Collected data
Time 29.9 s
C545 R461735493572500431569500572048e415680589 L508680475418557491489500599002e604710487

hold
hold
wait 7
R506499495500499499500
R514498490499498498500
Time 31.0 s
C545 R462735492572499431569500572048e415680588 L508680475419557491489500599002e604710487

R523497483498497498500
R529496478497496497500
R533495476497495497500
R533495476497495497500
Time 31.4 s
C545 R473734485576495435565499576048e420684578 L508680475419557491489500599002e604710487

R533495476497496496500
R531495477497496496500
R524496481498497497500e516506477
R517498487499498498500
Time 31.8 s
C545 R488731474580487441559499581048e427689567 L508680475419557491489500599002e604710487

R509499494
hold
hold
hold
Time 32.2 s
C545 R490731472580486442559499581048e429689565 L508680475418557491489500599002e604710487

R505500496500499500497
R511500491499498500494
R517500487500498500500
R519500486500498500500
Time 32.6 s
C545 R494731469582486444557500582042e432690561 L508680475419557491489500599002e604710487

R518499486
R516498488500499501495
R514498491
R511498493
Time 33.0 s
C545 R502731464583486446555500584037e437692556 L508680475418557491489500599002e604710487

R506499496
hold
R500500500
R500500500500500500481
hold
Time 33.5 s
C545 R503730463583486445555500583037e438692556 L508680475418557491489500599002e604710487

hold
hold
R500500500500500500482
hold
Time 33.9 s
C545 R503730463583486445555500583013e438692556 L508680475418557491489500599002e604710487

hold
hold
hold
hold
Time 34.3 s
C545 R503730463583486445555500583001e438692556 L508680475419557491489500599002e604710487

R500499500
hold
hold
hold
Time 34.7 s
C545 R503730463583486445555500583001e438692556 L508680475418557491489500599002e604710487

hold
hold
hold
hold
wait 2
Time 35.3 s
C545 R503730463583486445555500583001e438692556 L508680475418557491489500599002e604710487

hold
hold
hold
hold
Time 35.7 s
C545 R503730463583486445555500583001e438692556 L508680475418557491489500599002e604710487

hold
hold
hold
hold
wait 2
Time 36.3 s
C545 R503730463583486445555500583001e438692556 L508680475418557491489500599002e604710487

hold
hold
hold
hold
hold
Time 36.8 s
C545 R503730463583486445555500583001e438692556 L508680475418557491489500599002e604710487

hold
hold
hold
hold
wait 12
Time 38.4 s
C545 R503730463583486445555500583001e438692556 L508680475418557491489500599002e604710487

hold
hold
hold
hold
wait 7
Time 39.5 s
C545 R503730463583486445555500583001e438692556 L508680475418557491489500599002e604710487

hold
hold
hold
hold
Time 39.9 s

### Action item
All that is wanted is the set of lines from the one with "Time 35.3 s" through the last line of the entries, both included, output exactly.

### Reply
Time 35.3 s
C545 R503730463583486445555500583001e438692556 L508680475418557491489500599002e604710487

hold
hold
hold
hold
Time 35.7 s
C545 R503730463583486445555500583001e438692556 L508680475418557491489500599002e604710487

hold
hold
hold
hold
wait 2
Time 36.3 s
C545 R503730463583486445555500583001e438692556 L508680475418557491489500599002e604710487

hold
hold
hold
hold
hold
Time 36.8 s
C545 R503730463583486445555500583001e438692556 L508680475418557491489500599002e604710487

hold
hold
hold
hold
wait 12
Time 38.4 s
C545 R503730463583486445555500583001e438692556 L508680475418557491489500599002e604710487

hold
hold
hold
hold
wait 7
Time 39.5 s
C545 R503730463583486445555500583001e438692556 L508680475418557491489500599002e604710487

hold
hold
hold
hold
Time 39.9 s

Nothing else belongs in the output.